Solve this question about impulse and momentum: One hazard of space travel is debris left by previous missions. There are several thousand masses large enough to detect by radar orbiting the earth, but there are far greater numbers of very small masses such as flakes of paint. Calculate the force exerted by a 0.190 mg chip of paint that strikes a space shuttle window at a relative speed of 5.00 ✕ 103 m/s and sticks, given the collision lasts 6.00 ✕ 10-8 s. Such a collision chipped the window of the ill-fated Challenger in June 1983, causing $50,000 of damage
First, we need to calculate the momentum of the chip of paint before and after the collision.

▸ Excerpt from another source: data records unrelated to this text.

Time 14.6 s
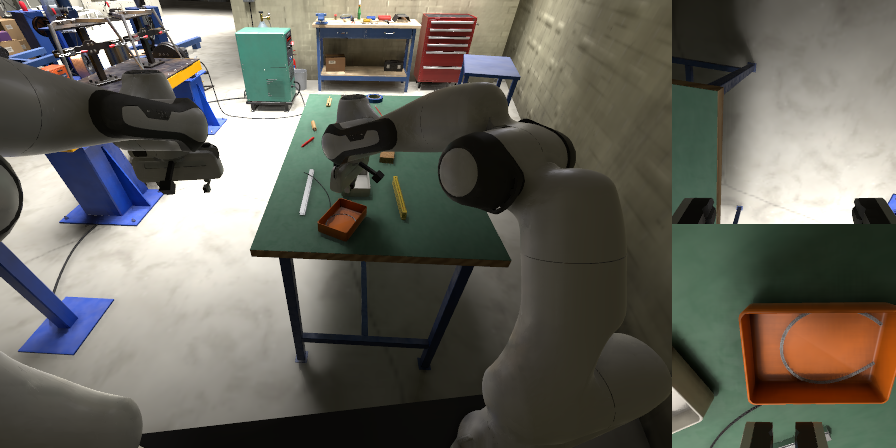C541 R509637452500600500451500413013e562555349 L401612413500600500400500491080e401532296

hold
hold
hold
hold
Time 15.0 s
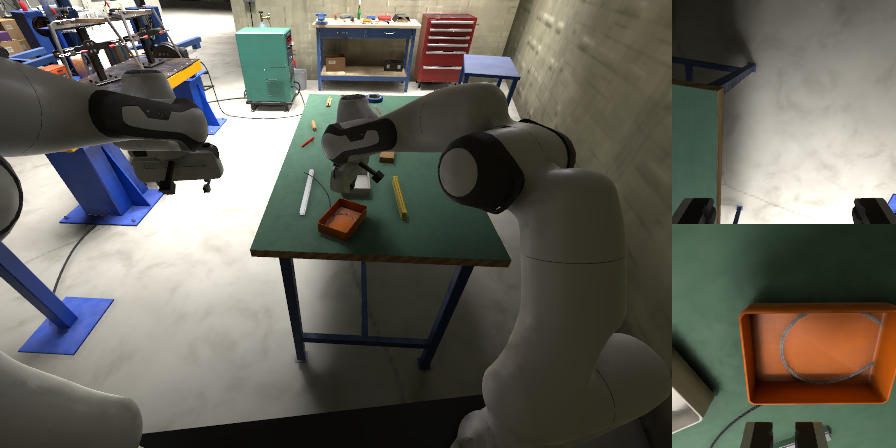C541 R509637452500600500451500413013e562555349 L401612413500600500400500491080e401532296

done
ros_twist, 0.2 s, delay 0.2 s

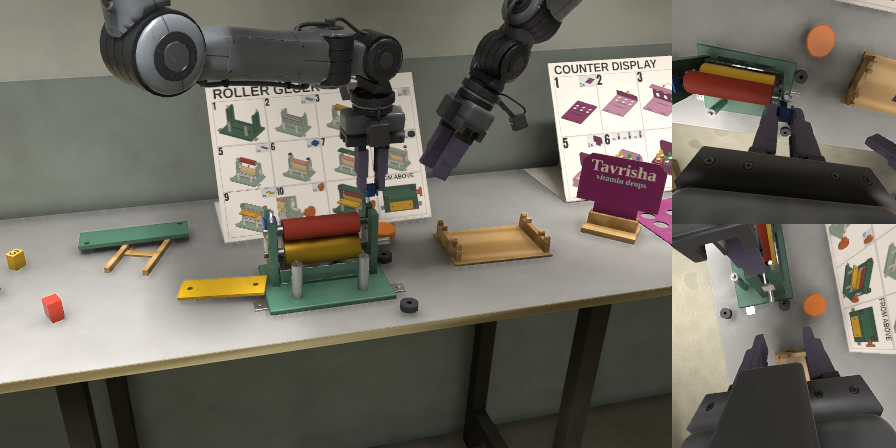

The momentum before the collision can be calculated using the equation:
\[p_{\text{before}} = m \cdot v\]
Where:
m = mass = 0.190 mg = 0.190 x 10^-6 kg
v = velocity = 5.00 x 10^3 m/s
\(p_{\text{before}} = (0.190 \times 10^{-6} \, \text{kg}) \times (5.00 \times 10^{3} \, \text{m/s})\)
\(p_{\text{before}} = 9.50 \times 10^{-4} \, \text{kg m/s}\)

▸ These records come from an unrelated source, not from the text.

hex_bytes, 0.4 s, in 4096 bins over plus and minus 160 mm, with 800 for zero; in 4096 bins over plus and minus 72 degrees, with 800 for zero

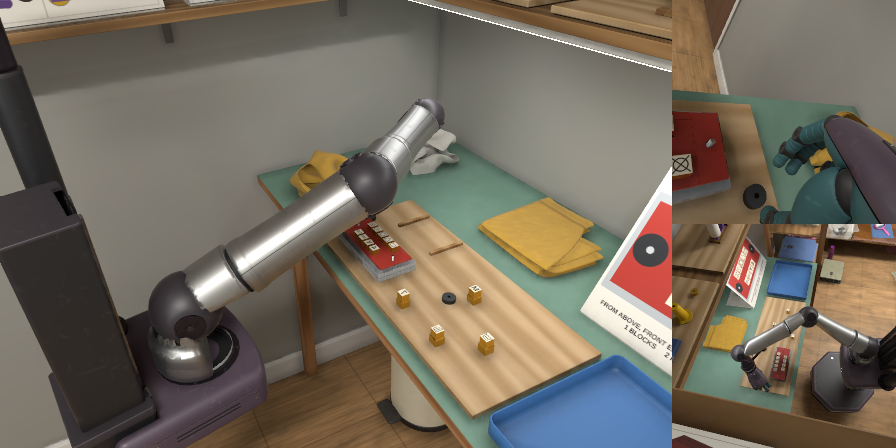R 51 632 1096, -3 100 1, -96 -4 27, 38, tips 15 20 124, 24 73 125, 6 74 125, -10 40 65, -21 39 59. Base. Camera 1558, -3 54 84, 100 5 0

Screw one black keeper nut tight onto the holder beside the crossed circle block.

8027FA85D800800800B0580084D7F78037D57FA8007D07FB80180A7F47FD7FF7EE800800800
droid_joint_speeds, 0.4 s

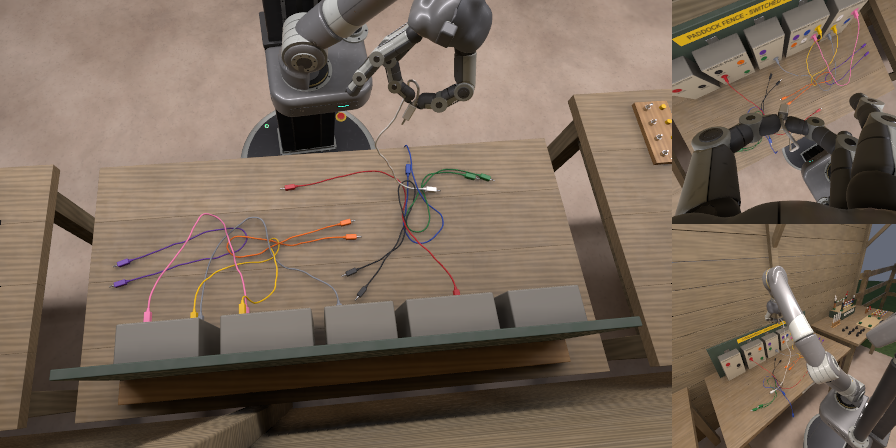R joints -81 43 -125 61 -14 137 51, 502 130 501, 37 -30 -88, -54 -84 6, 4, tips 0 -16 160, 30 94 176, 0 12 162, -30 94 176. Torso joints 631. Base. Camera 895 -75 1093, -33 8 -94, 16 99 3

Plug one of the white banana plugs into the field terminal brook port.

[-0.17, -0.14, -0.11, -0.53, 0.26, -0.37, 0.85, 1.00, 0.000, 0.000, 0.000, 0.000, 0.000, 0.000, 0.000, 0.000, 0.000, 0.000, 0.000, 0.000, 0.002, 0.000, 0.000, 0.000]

Since the chip sticks to the window, the momentum after the collision is equal to the momentum before the collision:
\(p_{\text{after}} = 9.50 \times 10^{-4} \, \text{kg m/s}\)
Next, we can calculate the force exerted by the chip using the impulse-momentum theorem:
\[F \cdot t = \Delta p\]
Where:
F = force
t = time = 6.00 x 10^-8 s
\(\Delta p = p_{\text{after}} - p_{\text{before}}\)

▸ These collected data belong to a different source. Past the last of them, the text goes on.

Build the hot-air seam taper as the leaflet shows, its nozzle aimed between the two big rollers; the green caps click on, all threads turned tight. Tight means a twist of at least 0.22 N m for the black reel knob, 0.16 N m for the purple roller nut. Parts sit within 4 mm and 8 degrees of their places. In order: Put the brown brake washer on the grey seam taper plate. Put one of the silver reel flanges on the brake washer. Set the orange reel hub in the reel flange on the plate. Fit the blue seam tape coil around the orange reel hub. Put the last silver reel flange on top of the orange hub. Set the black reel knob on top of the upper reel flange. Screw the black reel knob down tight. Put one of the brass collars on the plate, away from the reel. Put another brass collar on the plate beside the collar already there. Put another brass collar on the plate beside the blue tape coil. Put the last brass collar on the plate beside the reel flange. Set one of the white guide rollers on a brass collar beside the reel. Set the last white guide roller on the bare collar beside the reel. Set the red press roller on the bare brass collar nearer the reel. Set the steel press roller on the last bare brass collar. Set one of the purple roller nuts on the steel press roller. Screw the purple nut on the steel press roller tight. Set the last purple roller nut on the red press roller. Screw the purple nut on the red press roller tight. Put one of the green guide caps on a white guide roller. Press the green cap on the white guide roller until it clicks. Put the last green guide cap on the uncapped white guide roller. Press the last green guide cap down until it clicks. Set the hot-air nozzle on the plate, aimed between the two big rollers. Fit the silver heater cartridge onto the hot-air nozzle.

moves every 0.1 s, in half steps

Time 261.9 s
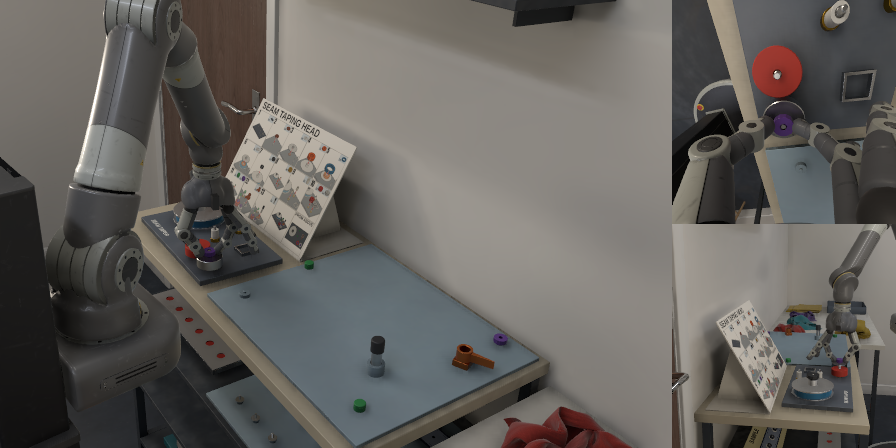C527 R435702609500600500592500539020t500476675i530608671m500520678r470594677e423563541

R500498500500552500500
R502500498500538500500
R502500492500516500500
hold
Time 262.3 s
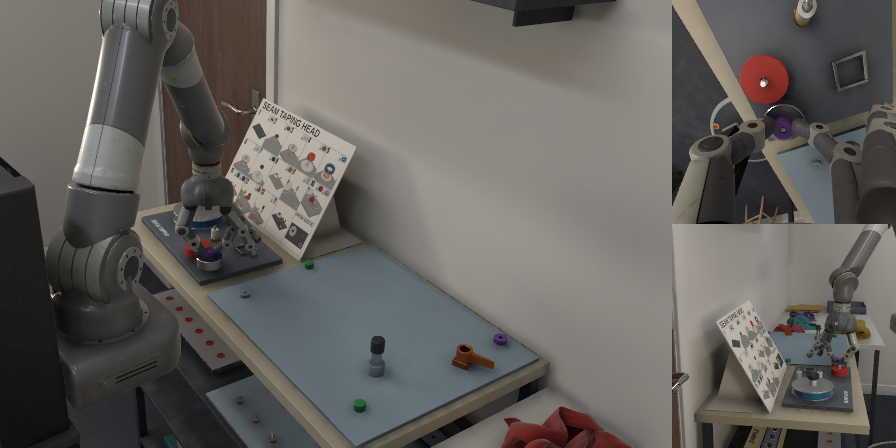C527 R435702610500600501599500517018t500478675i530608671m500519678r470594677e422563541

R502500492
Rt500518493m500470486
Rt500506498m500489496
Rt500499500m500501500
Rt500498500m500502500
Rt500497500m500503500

Substitute the values we have:
\[F \cdot 6.00 \times 10^{-8} = 9.50 \times 10^{-4} - 9.50 \times 10^{-4}\]
\[F = \frac{9.50 \times 10^{-4}}{6.00 \times 10^{-8}}\]
\[F ≈ 158.33 N\]
Therefore, the force exerted by the 0.190 mg chip of paint that strikes a space shuttle window at a relative speed of 5.00 x 10^3 m/s and sticks is approximately 158.33 N.